Autoscaling

AutoScaling

Whenever your application is loaded up either with high traffic or because of other intensive load, you need to scale the system so the system has capacity to serve the load. Autoscaling is when this is done automatically without bringing the system down meaning scaling up when there is heavy load and scaling down when the load has subsided.

ASG (Auto Scaling Group)

  • Old way of creating ASG is via Launch Configuration which is immutable. If you wanted to make any changes you had to create a new one.
  • New way is Launch Template which can be extended or versioned.
  • Best practice is to design with minimal number of resources in each AZ so to have buffered (minimum) resources in a separate AZ.
  • ASG Health Check Type: Change from EC2 to ELB which checks for the health checks of applications running on EC2 instead of just EC2 nodes health check.

Common Problems with Autoscaling complex systems

  • Scaling on different metrics
    Scaling up on cpu usage and scaling down on memory usage leads to oscillations.

  • Scaling on muliple metrics
    When its based on both cpu and memory, scaling up goes fine but if one of the metric is not matching leads to oscillations when scaling down.
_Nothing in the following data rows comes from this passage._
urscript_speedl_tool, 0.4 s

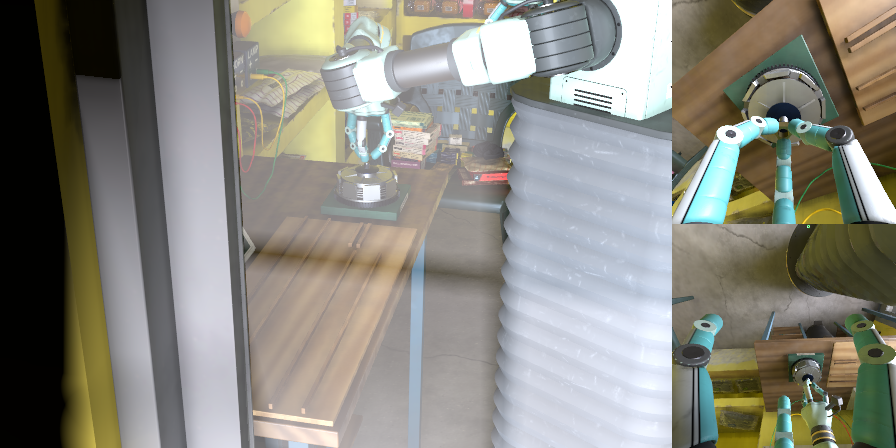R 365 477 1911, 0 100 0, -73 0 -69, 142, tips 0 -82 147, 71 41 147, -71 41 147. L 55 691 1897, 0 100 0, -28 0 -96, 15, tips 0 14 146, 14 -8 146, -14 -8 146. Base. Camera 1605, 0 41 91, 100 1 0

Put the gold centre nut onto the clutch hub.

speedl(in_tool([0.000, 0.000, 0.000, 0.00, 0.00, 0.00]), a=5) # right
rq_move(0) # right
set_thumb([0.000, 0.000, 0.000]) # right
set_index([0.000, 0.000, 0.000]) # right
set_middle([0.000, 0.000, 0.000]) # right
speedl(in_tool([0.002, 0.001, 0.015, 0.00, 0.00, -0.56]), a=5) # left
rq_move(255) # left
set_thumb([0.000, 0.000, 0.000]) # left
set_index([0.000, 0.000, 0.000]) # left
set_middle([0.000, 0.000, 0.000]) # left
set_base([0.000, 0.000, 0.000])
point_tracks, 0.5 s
  • Scaling at different rates - Resonance
    Make sure you scale up at different rate than scaling down during oscillation load patterns.

  • Thundering herds
    If you receive enough traffic that it actually takes your system down. Your system stops responding. Then, as soon as you try to bring the system back up, if it tries to come up at the lowest load so you have your minimum number of services set to one and your maximum set to 10,000 but your system starts at one, every time you try to bring it up that first service to come up will fall over and die. If the first service to come up falls over and dies immediately, then the load never increases enough to drive the loading metrics. So the system never scales up

Summary
In general, the word of wisdom here is keep it simple. Choose a simple scaling system that you can hold in your head all the time and then monitor it, monitor everything about it and monitor it constantly, and learn from the patterns of your own system.